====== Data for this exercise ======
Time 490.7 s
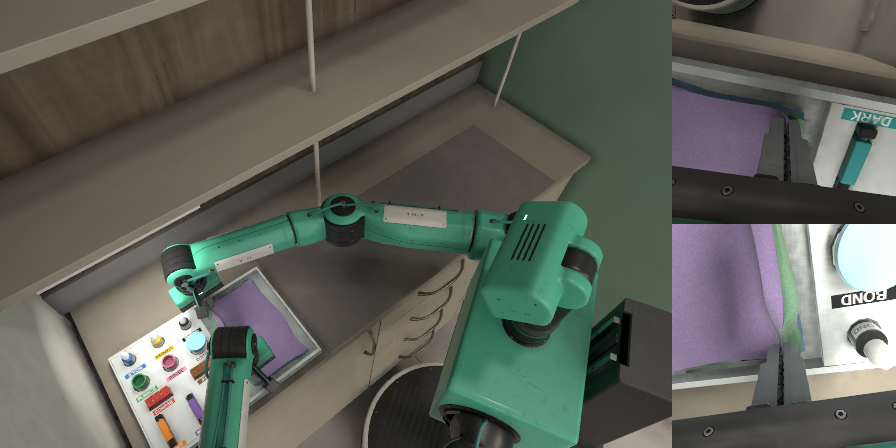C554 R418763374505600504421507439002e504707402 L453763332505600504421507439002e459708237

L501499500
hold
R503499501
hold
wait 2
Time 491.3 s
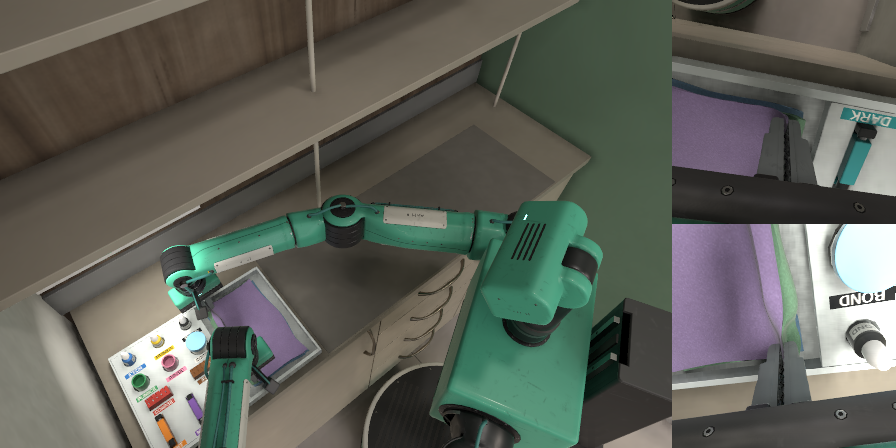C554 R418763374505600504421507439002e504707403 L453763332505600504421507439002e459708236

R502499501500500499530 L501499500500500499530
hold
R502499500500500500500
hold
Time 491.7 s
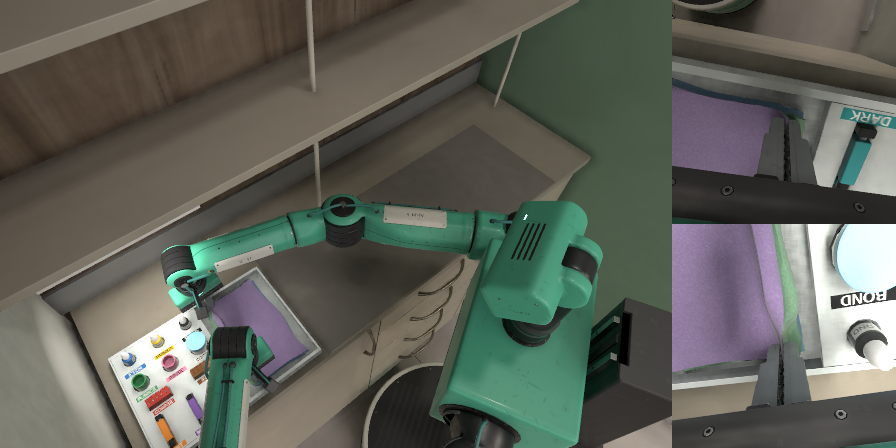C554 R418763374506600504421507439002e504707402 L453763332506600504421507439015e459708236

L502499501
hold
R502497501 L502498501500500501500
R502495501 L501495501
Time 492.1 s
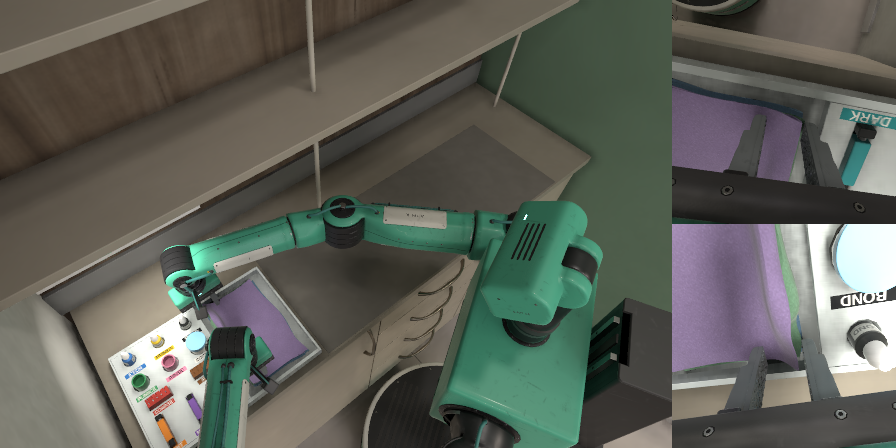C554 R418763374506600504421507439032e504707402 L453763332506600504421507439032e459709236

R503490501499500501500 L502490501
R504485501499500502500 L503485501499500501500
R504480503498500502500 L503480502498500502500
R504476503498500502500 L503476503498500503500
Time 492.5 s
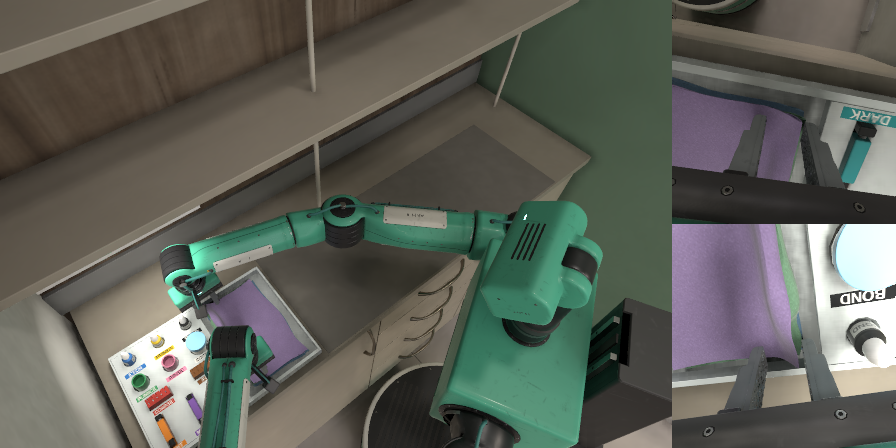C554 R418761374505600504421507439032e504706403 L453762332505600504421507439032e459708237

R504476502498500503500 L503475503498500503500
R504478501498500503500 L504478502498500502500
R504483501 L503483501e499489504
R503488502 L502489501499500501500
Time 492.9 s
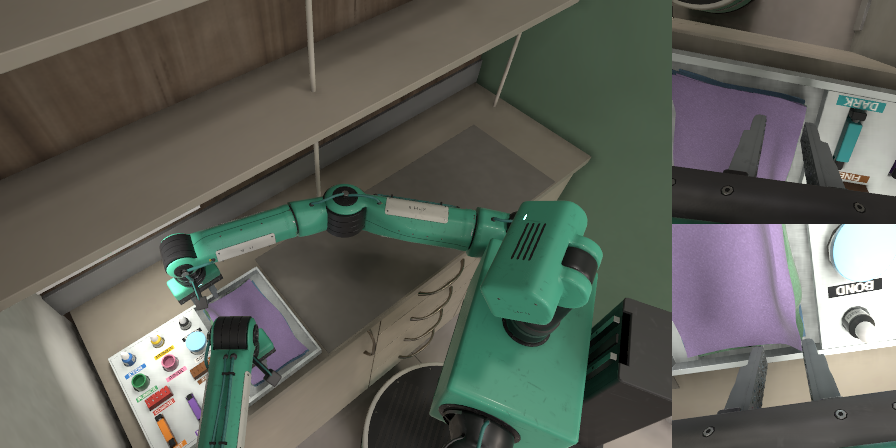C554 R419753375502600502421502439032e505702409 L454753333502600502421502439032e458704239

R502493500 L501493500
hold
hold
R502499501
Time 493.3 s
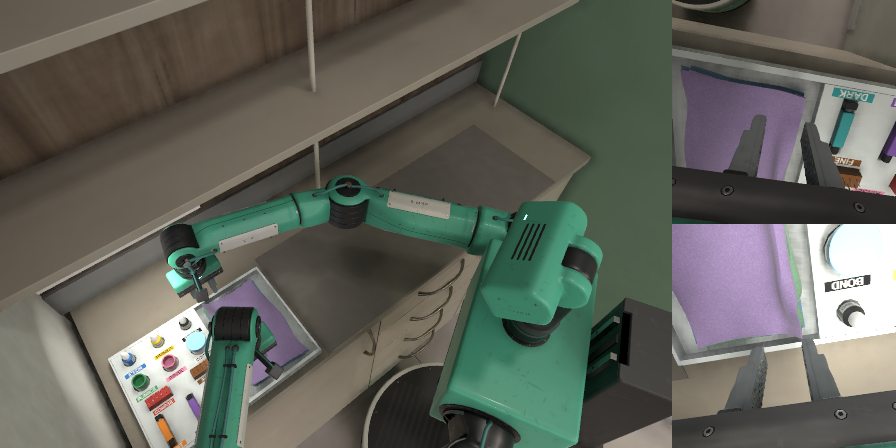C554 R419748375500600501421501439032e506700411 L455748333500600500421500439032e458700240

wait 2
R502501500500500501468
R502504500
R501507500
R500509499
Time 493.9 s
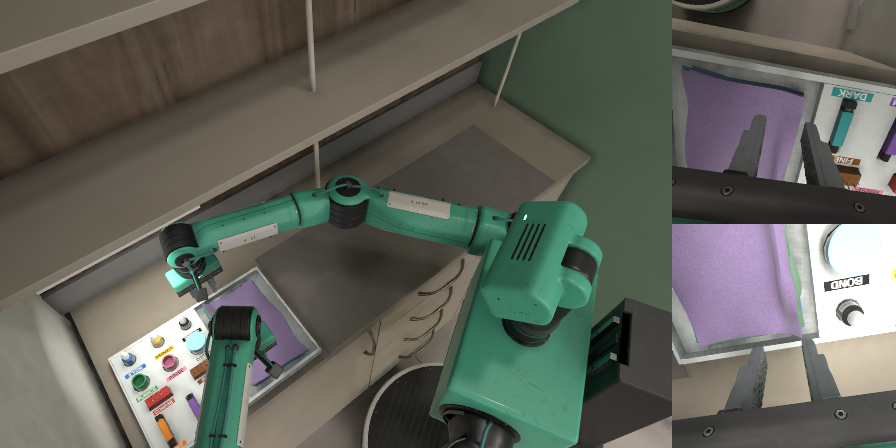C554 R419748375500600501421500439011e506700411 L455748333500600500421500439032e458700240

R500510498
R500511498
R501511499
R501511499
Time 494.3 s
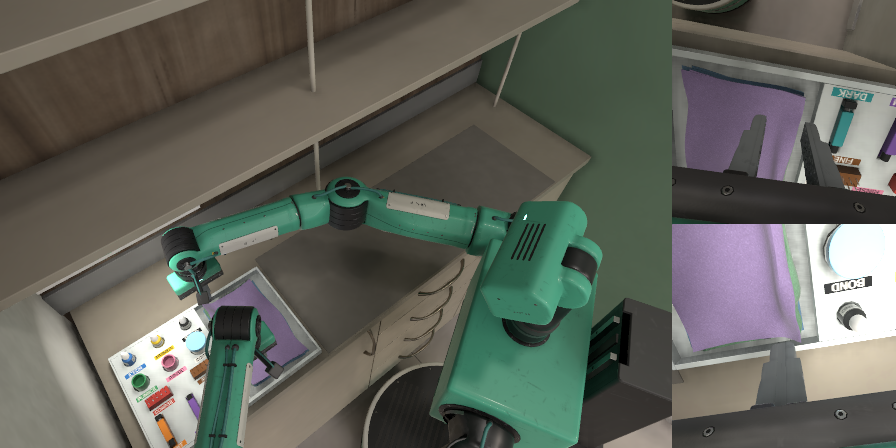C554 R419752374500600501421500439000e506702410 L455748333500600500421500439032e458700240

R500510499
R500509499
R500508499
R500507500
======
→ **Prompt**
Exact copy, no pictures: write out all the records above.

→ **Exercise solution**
Time 490.7 s
C554 R418763374505600504421507439002e504707402 L453763332505600504421507439002e459708237

L501499500
hold
R503499501
hold
wait 2
Time 491.3 s
C554 R418763374505600504421507439002e504707403 L453763332505600504421507439002e459708236

R502499501500500499530 L501499500500500499530
hold
R502499500500500500500
hold
Time 491.7 s
C554 R418763374506600504421507439002e504707402 L453763332506600504421507439015e459708236

L502499501
hold
R502497501 L502498501500500501500
R502495501 L501495501
Time 492.1 s
C554 R418763374506600504421507439032e504707402 L453763332506600504421507439032e459709236

R503490501499500501500 L502490501
R504485501499500502500 L503485501499500501500
R504480503498500502500 L503480502498500502500
R504476503498500502500 L503476503498500503500
Time 492.5 s
C554 R418761374505600504421507439032e504706403 L453762332505600504421507439032e459708237

R504476502498500503500 L503475503498500503500
R504478501498500503500 L504478502498500502500
R504483501 L503483501e499489504
R503488502 L502489501499500501500
Time 492.9 s
C554 R419753375502600502421502439032e505702409 L454753333502600502421502439032e458704239

R502493500 L501493500
hold
hold
R502499501
Time 493.3 s
C554 R419748375500600501421501439032e506700411 L455748333500600500421500439032e458700240

wait 2
R502501500500500501468
R502504500
R501507500
R500509499
Time 493.9 s
C554 R419748375500600501421500439011e506700411 L455748333500600500421500439032e458700240

R500510498
R500511498
R501511499
R501511499
Time 494.3 s
C554 R419752374500600501421500439000e506702410 L455748333500600500421500439032e458700240

R500510499
R500509499
R500508499
R500507500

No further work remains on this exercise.